„Cyann” tom 2 - recenzja
Dodane: 02-06-2018 23:53 ()
W poprzednim tomie Cyann Olsimar – pochodząca z rodziny rządzącej planetą Olh – zdemaskowała intrygę kapłanów polegającą na kontrolowaniu śmiertelnej zarazy zwanej purpurową gorączką. Rzutka, acz narwana dziewczyna odkryła też błyskawiczny sposób do przemieszczania się dzięki sieci teleportacji Wielkiego Obiegu. Mając możliwość podróżowania po niezliczonych światach i odległych zakątkach kosmosu trochę nieroztropnie wybrała sobie kolejny przystanek włóczęgi. Miast znaleźć się na Aldalarannie wylądowała na Aldaalu.
Niestety na tym barbarzyńskim globie autochtoni nie przejawiają oznak ciepłego przyjęcia roztargnionej i zagubionej podróżniczki, a wprost przeciwnie – życie Cyann wisi na włosku. W pewnym sensie z opresji ratuje ją Ajeja, jednooka kobieta, która wykupuje znajdującą się w niełatwym położeniu potomkinię królewskiego rodu. Obie nie pałają do siebie zbyt wielką sympatią, ale z czasem, biorąc pod uwagę nieprzyjazne środowisko, zawiązują sojusz, umożliwiający im przetrwanie w tym dzikim świecie. Kobiety muszą sobie wzajemnie zaufać, Cyann nie opuści tej planety bez pomocy Ajeji, której z kolei przydałaby się pomoc na wysłużonej łajbie.
Fabuła drugiego tom w niniejszym zbiorku – Kolorów Marcady – rozgrywa się już w całkiem innym miejscu.
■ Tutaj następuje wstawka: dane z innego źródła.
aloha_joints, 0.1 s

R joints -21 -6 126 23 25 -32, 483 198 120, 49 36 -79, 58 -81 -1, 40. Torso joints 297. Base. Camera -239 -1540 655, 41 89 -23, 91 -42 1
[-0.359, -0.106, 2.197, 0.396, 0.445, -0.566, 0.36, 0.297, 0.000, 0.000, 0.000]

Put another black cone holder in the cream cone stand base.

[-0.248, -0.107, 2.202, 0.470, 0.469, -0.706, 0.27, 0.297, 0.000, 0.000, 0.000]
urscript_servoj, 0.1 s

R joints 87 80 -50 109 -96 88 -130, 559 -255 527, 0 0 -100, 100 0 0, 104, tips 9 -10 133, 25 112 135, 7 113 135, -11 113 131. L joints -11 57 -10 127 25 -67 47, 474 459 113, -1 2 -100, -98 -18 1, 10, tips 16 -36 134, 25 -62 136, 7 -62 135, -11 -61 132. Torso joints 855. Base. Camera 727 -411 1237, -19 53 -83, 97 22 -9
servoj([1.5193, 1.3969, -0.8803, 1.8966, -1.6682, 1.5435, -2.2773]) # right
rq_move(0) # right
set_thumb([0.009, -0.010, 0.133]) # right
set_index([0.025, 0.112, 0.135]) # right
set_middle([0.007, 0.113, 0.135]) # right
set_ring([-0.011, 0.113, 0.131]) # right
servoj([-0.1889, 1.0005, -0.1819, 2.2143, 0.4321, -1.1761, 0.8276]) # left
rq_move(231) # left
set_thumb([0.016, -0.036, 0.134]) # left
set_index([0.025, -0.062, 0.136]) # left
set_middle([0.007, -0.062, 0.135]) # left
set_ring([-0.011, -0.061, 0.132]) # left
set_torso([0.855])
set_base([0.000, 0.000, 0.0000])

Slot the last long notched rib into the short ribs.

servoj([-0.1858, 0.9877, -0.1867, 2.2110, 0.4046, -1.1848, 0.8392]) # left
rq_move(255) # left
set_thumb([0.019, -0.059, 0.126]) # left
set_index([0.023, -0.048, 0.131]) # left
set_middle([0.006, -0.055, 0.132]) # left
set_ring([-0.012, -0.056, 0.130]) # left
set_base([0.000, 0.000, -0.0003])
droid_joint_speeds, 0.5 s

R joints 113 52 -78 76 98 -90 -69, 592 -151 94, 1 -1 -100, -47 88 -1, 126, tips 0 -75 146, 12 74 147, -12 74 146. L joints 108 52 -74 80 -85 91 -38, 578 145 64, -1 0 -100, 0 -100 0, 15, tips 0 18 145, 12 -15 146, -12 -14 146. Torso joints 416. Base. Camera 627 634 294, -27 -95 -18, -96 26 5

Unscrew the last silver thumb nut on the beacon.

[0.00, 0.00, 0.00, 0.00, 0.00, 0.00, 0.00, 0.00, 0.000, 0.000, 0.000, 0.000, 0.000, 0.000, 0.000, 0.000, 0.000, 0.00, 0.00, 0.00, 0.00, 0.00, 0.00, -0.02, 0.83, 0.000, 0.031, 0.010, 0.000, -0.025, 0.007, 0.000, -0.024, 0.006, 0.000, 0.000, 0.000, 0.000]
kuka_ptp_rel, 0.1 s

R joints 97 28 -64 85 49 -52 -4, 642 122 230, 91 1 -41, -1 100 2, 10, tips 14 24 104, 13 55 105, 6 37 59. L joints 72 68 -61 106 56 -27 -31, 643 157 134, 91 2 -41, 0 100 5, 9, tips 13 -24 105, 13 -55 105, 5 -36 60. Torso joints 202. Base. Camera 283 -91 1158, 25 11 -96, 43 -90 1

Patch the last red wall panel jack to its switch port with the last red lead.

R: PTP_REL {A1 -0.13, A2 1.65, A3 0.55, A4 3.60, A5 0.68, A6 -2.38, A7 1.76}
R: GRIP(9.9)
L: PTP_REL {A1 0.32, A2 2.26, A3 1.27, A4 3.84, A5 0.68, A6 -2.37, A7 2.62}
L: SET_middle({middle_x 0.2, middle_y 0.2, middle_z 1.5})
Cyann ponownie korzystając z sieci, kontynuuje swą wędrówkę. Dziewczyna ma jednak wyjątkowe szczęście do wpadania w kłopoty. Jej sytuacja jest nie do pozazdroszczenia, tym bardziej że według informacji Urbickiej Kompanii Micomi, wszyscy członkowie rodu Olsimar nie żyją. Ona również. Wzięta za oszustkę, która bezwstydnie podszywa się pod Cyann, znów musi uciekać. Tym razem z pomocą przychodzi jej imperialny inspektor.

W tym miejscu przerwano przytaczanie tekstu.